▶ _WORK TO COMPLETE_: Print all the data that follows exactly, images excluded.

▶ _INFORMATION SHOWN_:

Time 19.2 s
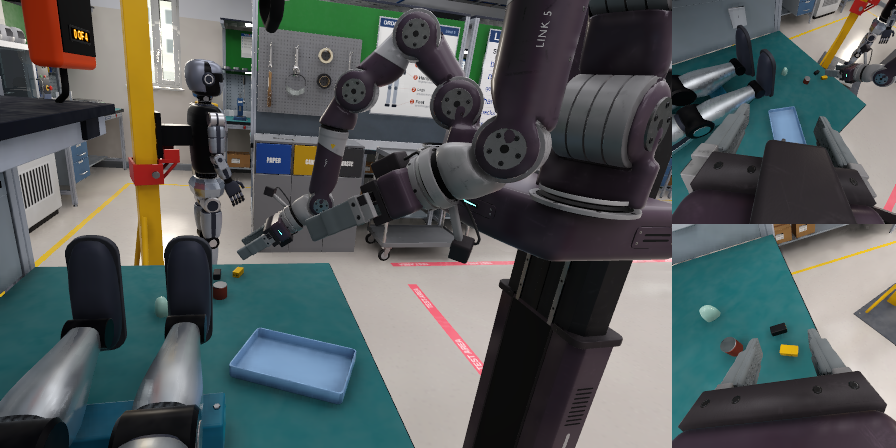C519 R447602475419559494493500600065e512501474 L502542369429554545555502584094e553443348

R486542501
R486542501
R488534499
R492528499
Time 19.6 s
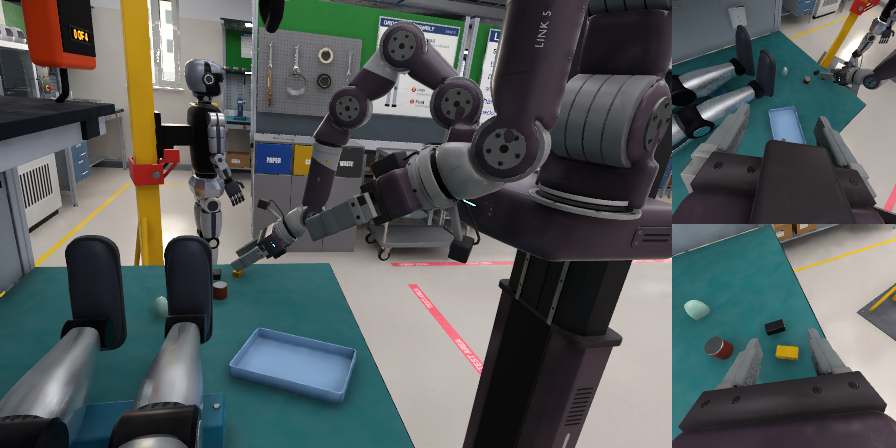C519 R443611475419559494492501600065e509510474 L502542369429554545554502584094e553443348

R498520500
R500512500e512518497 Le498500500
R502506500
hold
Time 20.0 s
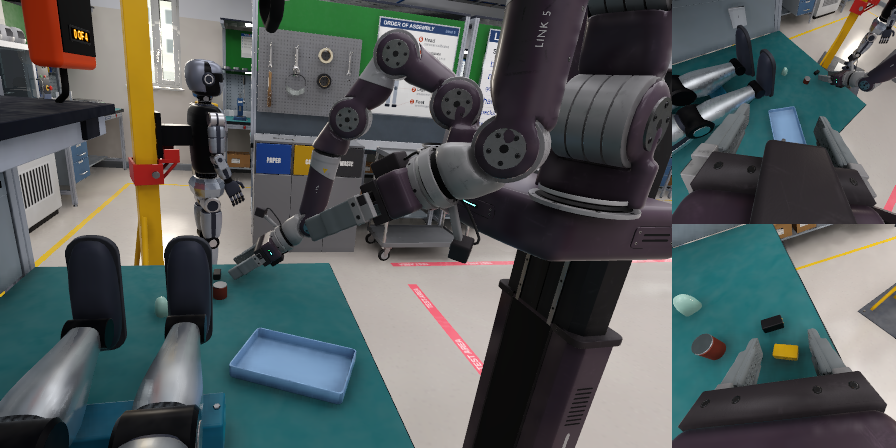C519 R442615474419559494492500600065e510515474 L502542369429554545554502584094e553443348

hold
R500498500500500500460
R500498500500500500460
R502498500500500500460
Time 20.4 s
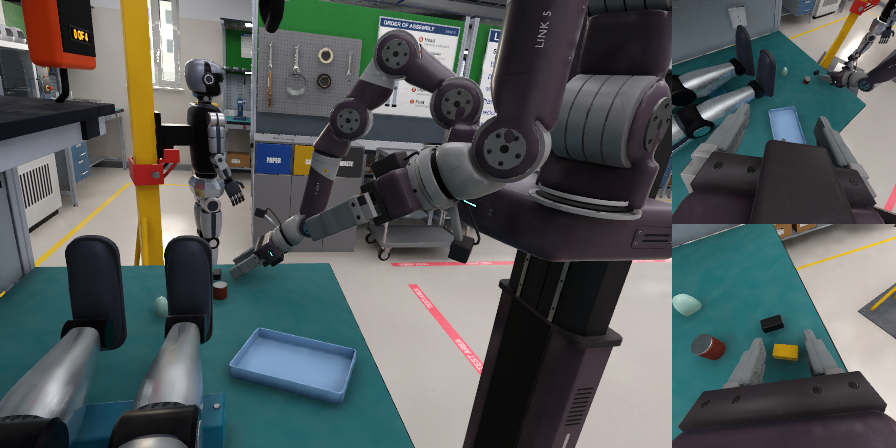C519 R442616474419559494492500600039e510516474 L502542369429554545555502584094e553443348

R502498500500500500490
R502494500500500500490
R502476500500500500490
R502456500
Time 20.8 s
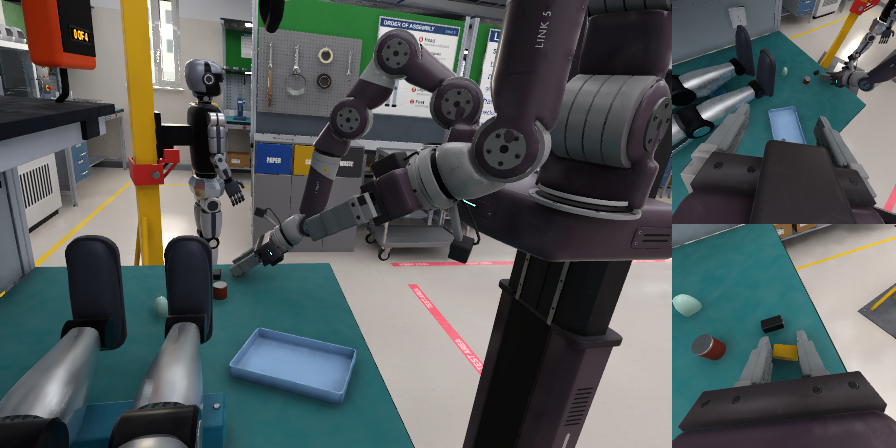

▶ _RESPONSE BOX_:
Time 19.2 s
C519 R447602475419559494493500600065e512501474 L502542369429554545555502584094e553443348

R486542501
R486542501
R488534499
R492528499
Time 19.6 s
C519 R443611475419559494492501600065e509510474 L502542369429554545554502584094e553443348

R498520500
R500512500e512518497 Le498500500
R502506500
hold
Time 20.0 s
C519 R442615474419559494492500600065e510515474 L502542369429554545554502584094e553443348

hold
R500498500500500500460
R500498500500500500460
R502498500500500500460
Time 20.4 s
C519 R442616474419559494492500600039e510516474 L502542369429554545555502584094e553443348

R502498500500500500490
R502494500500500500490
R502476500500500500490
R502456500
Time 20.8 s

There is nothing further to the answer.